Studies revealed that plasma GFAP levels in patients with PDD were higher than those in HCs, PD with mild cognitive impairment (PD-MCI), and PD with normal cognition (Bartl et al. 2023; Tang et al. 2023; Lin et al. 2023; Che et al. 2024). This may indicate that GFAP is associated with the progression of dementia in PD.
Neurofilament Light Chain (NfL)
NfL in CSF (cNfL) and plasma (pNfL) is a marker for neuronal damage that may potentially be used to distinguish between clinically similar conditions, such as frontotemporal dementia from AD and PD from APS (Quadalti et al. 2021).
Among Parkinsonian syndromes, the mean cNfL levels were higher in MSA, PSP, and CBS when compared with PD (Bridel et al. 2019).
Some studies have compared serum NfL levels in PD and ET (Hansson et al. 2017). Huang et al. (2022) reported that serum NfL concentrations in patients with PD (16.6 ± 3.5 pg/mL) were significantly higher than that in patients with ET (12.2 ± 2.4 pg/mL) and HCs (11.8 ± 2.4 pg/mL) (both p < 0.01, effect sizes = 1.47 and 1.60, respectively). When the cut-off was set at 13.65 pg/mL, the sensitivity and specificity of distinguishing between PD and ET were 76.7% and 84.1%, respectively, with an AUC of 0.854 (Fig. 3).

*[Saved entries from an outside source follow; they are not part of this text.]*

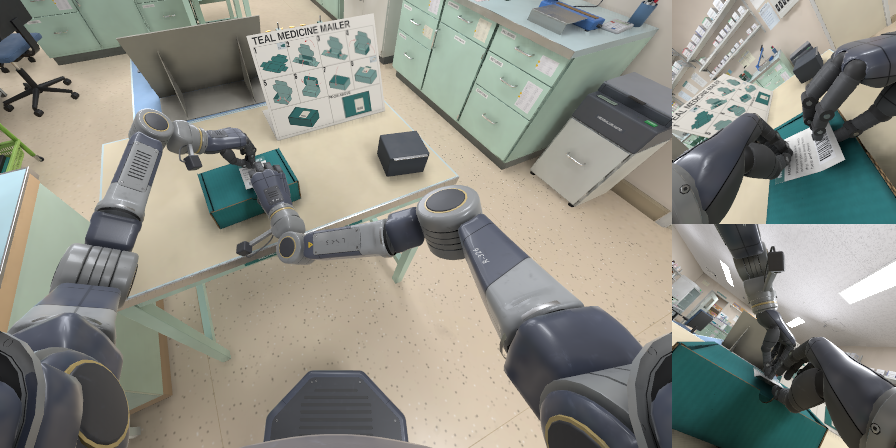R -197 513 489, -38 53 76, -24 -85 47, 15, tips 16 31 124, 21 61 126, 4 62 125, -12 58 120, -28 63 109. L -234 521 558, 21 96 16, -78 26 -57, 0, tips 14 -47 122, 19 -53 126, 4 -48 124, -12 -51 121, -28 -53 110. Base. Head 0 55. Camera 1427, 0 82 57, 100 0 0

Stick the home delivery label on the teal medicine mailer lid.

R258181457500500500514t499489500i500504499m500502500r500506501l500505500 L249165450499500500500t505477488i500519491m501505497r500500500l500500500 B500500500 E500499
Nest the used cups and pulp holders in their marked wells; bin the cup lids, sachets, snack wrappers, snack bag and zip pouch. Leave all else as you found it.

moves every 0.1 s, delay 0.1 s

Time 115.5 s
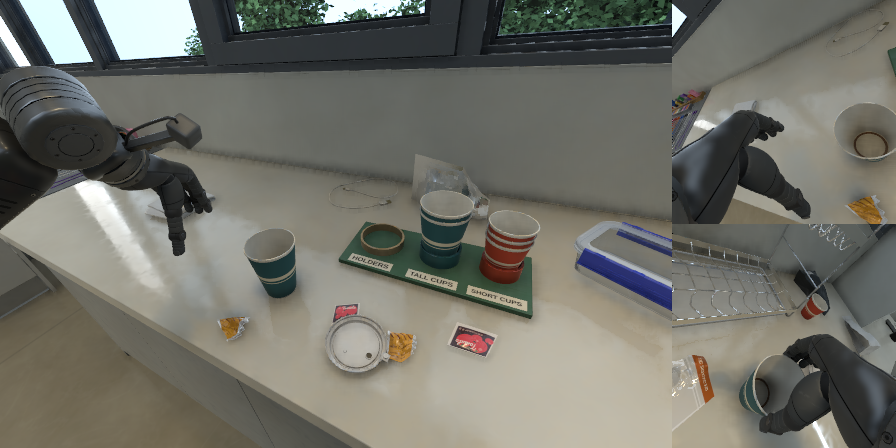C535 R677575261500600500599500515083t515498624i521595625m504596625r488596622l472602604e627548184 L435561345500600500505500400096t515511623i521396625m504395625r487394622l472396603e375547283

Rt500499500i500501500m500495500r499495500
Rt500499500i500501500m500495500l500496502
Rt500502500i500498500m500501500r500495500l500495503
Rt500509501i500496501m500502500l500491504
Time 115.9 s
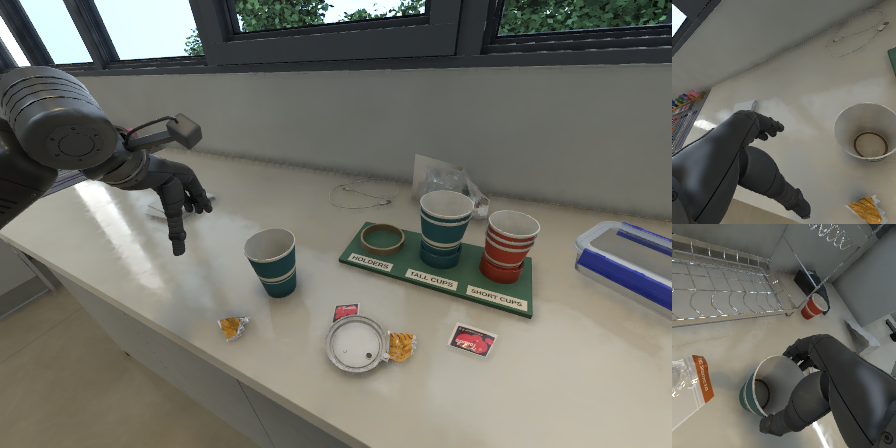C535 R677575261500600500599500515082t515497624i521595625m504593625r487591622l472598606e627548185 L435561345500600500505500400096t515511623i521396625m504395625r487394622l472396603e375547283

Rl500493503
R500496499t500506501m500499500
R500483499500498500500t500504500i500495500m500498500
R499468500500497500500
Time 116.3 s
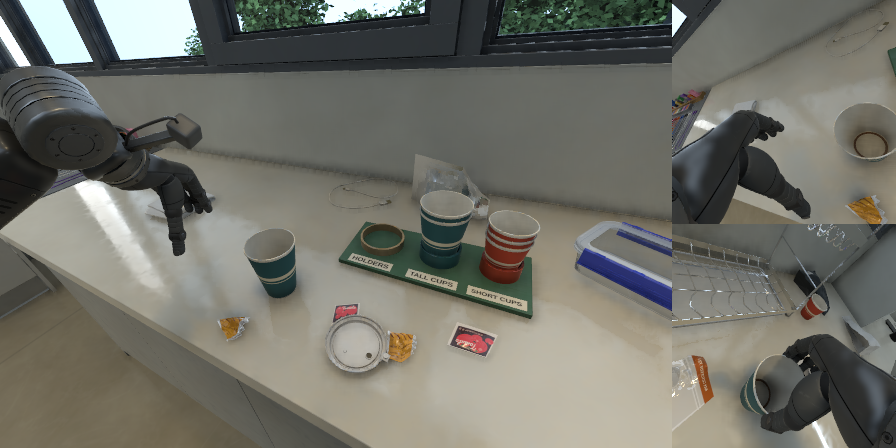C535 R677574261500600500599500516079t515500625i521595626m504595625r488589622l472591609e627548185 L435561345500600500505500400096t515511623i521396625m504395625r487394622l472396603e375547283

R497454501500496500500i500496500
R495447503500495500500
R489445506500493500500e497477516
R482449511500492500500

Classic Alzheimer’s Disease (AD) Biomarkers
Amyloid-beta-Aβ42, tau protein-τT, and phosphorylated tau protein-τP-181 are classical biomarkers of AD (Sung et al. 2023). Notably, their significance in Parkinson’s syndrome has been re-recognized.
When compared to patients with PD, τT/Aβ42 ratio was increased in patients with MSA (Constantinides et al. 2017, 2021). An elevated τT/Aβ42 ratio effectively differentiated MSA from PD, with an optimal cut-off value of 0.344 that yielded a sensitivity of 0.71 and specificity of 0.93 (Constantinides et al. 2017).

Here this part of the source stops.